3. $S$ has at least one vector (point) in it.
What would such a set look like?
Well two possibilities immediately present themselves:
a) The set consisting of just $\{(0,0)\}$. This is called a TRIVIAL subspace.
b) All of $\Bbb R^2$ itself (duh).
Let's suppose that we have two elements $(a,b),(a',b') \neq (0,0) \in S$ such that $(a',b') \neq (ca,cb)$ for any $c$.
I leave to you (or you can take it on faith)to show that in such a case $ab' - a'b \neq 0$ (hint: it's easier to show that if $ab' - a'b = 0$, that: $b' = cb, a' = ca$ for some $c$. Consider the cases $a = 0$ and $a \neq 0$ separately).
Now by (2), both $a'(a,b)$ and $(-a)(a',b')$ are in $S$, thus by (1), so is their sum:
$a'(a,b) + (-a)(a',b') = (aa',ba') - (aa',ab') = (0,a'b-ab')$.
Since $a'b - ab' \neq 0$ if we call this number $d$, we have:
$\frac{1}{d}(0,d) = (0,1) \in S$, by (2).
A similar argument (which you should provide) shows $(1,0) \in S$.
Finally, we see that any point $(x,y) = x(1,0) + y(0,1) \in S$, by taking (1) and (2) together.
So in this case, we see that two such points force $S$ to be all of $\Bbb R^2$, if $S$ is to satisfy our two closure conditions.
Are there any OTHER such sets $S$?
Let's try to find a minimal one "bigger than just the origin".
So we have at least one point (which is not the origin), say $(a,b) \in S$.
By (2) we have to have all points $(ca,cb) \in S$ for any real number $c$. Is this big enough? That is, we suppose:
$S = \{(ca,cb): c \in \Bbb R\}$, and since (2) is satisfied automatically, we just need to see if (1) is.
So, we pick two points in $S$, say:
$(x_1,y_1) = (c_1a,c_1b)$ and
$(x_2,y_2) = (c_2a,c_2b)$, and we see if $(x_1,y_1) + (x_2,y_2) \in S$.

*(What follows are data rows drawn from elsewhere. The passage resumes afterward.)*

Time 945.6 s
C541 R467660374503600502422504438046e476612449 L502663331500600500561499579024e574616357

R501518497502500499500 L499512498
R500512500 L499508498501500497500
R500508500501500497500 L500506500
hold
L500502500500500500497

Now $(x_1,y_1) + (x_2,y_2) = (c_1a,c_1b) + (c_2a,c_2b) = c_1(a,b) + c_2(a,b) = (c_1+c_2)(a,b) = ((c_1+c_2)a,(c_1+c_2)b)$.
Since $c_1+c_2$ is a real number if $c_1,c_2$ are, this shows the sum is indeed in $S$. So we do have closure (of addition).
What does such a set look like?
Since $(a,b) \neq (0,0)$ one of $a,b \neq 0$. Suppose that $a \neq 0$ (I leave it to you to puzzle out what happens if $a = 0$).
In this case, we have, for any point $(x,y) = (ca,cb) \in S$, that:
$y = \frac{b}{a}x$, that is, $S$ is the line through the origin with slope $\frac{b}{a}$.
What does this mean?
It means that any subset of the Euclidean plane closed under addition and scalar multiplication that has at least one point in it is either:
1. Just the origin
2. A line
3. The whole plane
This is why "linear algebra" is so-named. The "linearity" subspaces have is due to the "line-ness" (or in higher dimensions, the "plane-ness") of the subspaces.